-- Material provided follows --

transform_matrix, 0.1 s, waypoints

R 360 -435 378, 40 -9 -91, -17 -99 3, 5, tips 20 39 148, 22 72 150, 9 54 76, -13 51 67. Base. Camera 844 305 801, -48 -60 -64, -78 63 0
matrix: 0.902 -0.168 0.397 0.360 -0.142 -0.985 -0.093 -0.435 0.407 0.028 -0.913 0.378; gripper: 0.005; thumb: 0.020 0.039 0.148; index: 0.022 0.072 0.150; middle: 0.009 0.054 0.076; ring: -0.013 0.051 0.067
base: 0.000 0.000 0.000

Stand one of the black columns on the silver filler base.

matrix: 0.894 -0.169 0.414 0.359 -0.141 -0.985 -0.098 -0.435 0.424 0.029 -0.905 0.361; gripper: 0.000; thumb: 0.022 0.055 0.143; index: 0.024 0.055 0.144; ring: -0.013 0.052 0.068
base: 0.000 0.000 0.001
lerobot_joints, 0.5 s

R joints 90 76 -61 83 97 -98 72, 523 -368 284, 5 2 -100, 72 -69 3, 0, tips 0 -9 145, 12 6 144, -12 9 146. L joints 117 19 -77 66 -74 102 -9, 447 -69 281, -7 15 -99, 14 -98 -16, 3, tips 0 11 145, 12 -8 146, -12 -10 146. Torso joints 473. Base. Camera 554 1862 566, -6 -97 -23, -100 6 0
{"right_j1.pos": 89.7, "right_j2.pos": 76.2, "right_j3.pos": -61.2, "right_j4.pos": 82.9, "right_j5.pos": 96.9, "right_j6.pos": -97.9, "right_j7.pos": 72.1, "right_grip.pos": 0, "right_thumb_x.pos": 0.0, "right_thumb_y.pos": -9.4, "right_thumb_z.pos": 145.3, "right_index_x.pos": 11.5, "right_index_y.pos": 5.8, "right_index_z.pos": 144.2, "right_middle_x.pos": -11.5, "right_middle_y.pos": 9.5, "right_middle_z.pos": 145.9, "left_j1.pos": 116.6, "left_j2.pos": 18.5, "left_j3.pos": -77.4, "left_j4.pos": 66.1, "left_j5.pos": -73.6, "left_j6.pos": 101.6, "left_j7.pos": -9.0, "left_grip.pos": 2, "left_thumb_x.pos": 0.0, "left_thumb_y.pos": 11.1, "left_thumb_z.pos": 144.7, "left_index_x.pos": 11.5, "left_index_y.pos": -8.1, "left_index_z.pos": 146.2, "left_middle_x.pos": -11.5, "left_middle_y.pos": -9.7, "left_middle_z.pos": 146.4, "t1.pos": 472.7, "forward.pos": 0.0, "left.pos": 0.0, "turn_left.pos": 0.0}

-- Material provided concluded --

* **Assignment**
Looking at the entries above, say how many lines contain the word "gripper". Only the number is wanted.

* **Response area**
2